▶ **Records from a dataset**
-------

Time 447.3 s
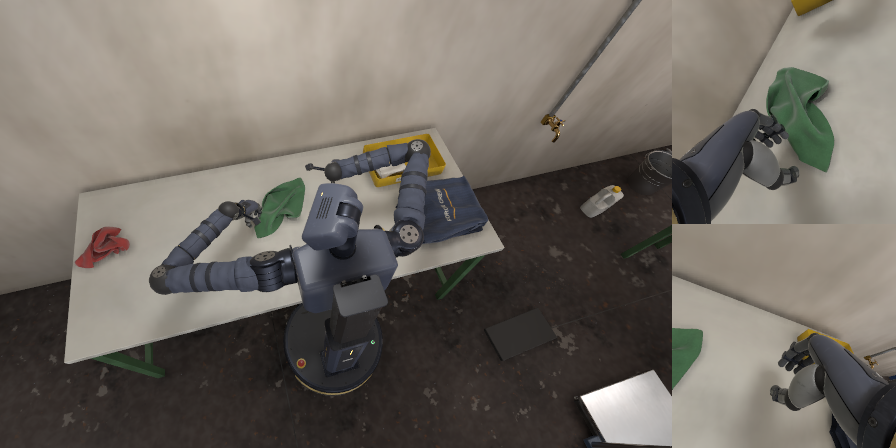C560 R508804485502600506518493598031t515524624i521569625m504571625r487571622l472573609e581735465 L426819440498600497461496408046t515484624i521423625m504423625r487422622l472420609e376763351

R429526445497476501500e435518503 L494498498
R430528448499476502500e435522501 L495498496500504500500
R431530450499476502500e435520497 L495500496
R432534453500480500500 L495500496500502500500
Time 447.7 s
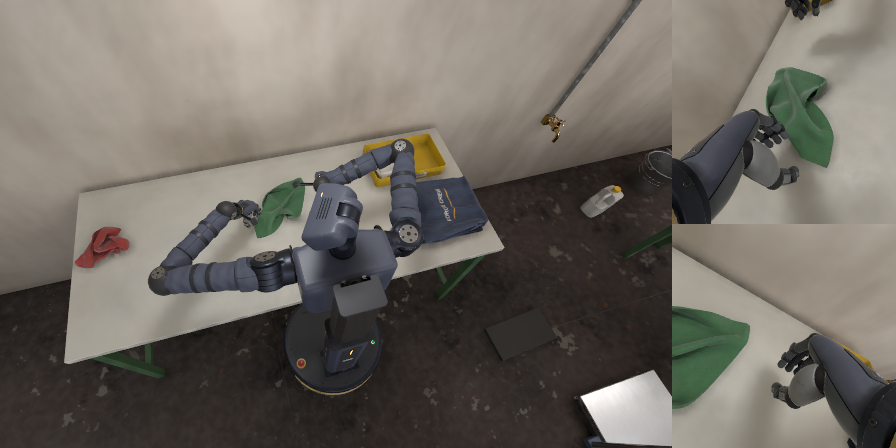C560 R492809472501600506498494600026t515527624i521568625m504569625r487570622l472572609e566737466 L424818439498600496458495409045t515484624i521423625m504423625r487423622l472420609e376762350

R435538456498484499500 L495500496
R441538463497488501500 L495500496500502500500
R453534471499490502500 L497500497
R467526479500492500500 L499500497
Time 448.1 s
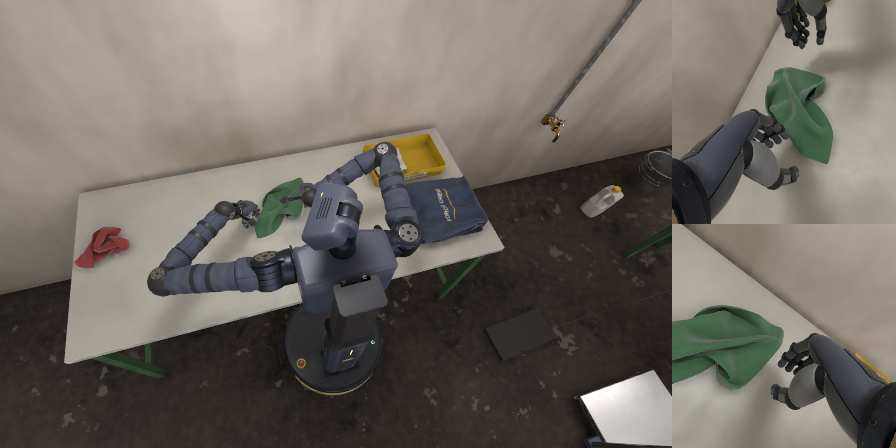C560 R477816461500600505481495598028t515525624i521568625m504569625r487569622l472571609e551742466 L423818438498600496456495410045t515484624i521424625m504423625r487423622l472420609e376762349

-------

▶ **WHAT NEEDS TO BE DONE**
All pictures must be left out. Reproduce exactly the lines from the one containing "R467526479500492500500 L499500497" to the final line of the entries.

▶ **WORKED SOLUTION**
R467526479500492500500 L499500497
Time 448.1 s
C560 R477816461500600505481495598028t515525624i521568625m504569625r487569622l472571609e551742466 L423818438498600496456495410045t515484624i521424625m504423625r487423622l472420609e376762349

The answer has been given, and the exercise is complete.